Decidí esperar en la calle para contener la primera derrota. Una brisa fría se mezcla con el hormigueo de voces y luces de la calle Corrientes. Un cascarón brillante sin reclamos ni pancartas; ausencia de volantes anarquistas barridos por la mala memoria. Esta escena no era más que otro reflejo de la conversación que mantenían G. y el librero.
La noche avanza y nos buscamos con la mirada. En el reencuentro seguimos investigando en otras librerías. Mientras pisamos los adoquines, analizamos la experiencia que estábamos viviendo en las primeras horas en la capital de Argentina. El silencio político de la gente, la influencia de las redes sociales en la desinformación y el desinterés de los jóvenes estaban marcando nuestra visita.
En la búsqueda de Julio Ramón Ribeyro entramos a una librería pequeña, casi una boutique. Fui directo a mirar los autores que me interesaban y mientras repasaba el lomo de sus libros recordé que más temprano estuvimos degustando pizzas, cervezas y un arroz con leche. Fue en un local inaugurado en 1932, con mesas en la calle y una fachada que aún mantenía su señorío. Mesones de madera que ya no existen y espejos biselados se cargaban con el aroma a comida italiana.
Nos acomodaron en una mesa cerca del mesón de los pedidos. Acordamos el tipo de masa para la pizza, sus ingredientes y el sabor de la jarra de cerveza. En la espera, las pupilas comenzaron a rescatar las imágenes del vetusto lugar. El local estaba lleno. A los pocos minutos una mujer bien vestida, con paso inseguro y orillando los 70 años se sentó a un costado de nuestra mesa. La acompañaba un cincuentón excedido en peso, despeinado y con mal aliento. Pedía comida para llevar, sin considerar las sugerencias de la que parecía ser su madre.

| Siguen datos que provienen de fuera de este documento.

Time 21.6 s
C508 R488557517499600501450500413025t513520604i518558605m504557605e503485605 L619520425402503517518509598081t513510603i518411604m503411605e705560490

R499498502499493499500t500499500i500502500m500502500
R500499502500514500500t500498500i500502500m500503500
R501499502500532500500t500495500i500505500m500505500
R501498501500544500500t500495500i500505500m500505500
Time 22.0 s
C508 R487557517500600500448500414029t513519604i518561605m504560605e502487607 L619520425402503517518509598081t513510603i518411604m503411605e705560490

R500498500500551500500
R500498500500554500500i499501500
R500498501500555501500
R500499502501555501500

Vienen de cobrar la jubilación, pensé. “Milanesa y papas fritas”, dijo el hombre con un tono malhumorado. El pedido llegó rápido y la dama sacó de su cartera un fajo de billetes de colores. Pocos de veinte mil y un interminable rollo atado con un elástico dos mil pesos. Su delicado acompañante le arrebató el turro y comenzó a separar el dinero. Los 171 mil pesos que recibió este mes, más un tímido subsidio, se desvanecieron por el costo del almuerzo. Veinte mil pesos salieron de la mano de aquella jubilada.

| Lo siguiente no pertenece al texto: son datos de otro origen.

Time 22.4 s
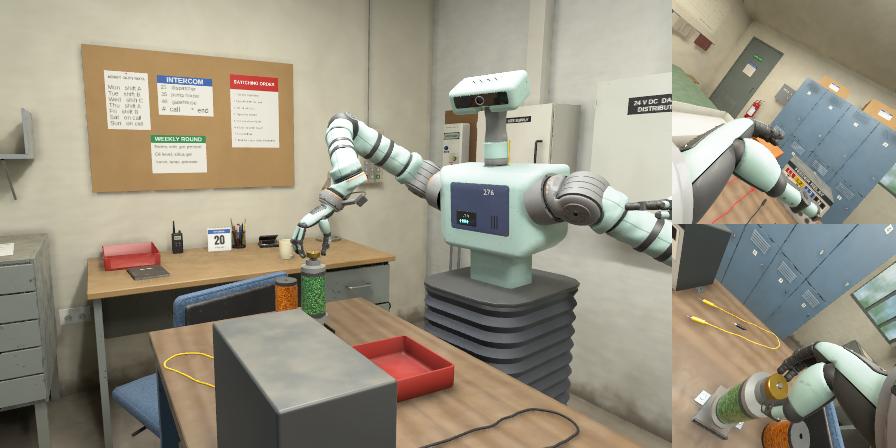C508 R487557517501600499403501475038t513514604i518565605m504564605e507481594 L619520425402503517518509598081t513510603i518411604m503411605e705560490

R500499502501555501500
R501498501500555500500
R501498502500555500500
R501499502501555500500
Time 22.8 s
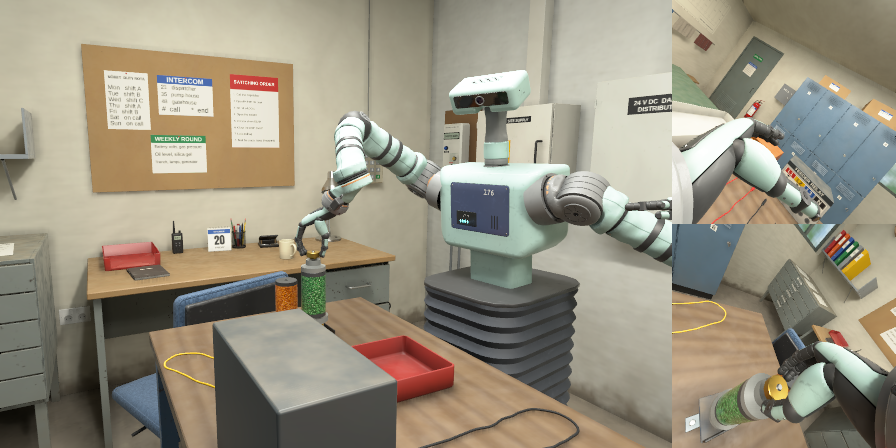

Sin propina y dejando salpicada la mesa de mala educación y saliva agria, el brabucón tomó a su financista y se retiraron del local. No hubo registro verbal sobre el costo de la vida y las políticas económicas que ahogan los bolsillos. La inflación supera el 270% y los jubilados tienen que seguir trabajando porque no les alcanza como antes. Se estima que los ingresos mínimos en los hogares llegan a 262 mil pesos mensuales, pero el costo de la vida se empina por sobre los 291 mil. El pueblo argentino está silente, aturdido y anestesiado esperando no caer en la tentación de un nuevo fracaso.
En el taxi de regreso al hotel podría haber un giro de esta primera impresión. No estábamos tan lejos pero el cansancio ya se hacía sentir. La figura del conductor ultra informado y ansioso de saber nuestra opinión sobre fútbol y política se quedó en nuestra fantasía. El viaje fue corto y pagamos casi tres mil pesos argentinos. Al igual que en la comida, se notó el golpe de la inflación por el alza de los combustibles y el término de los subsidios estatales a productos y servicios.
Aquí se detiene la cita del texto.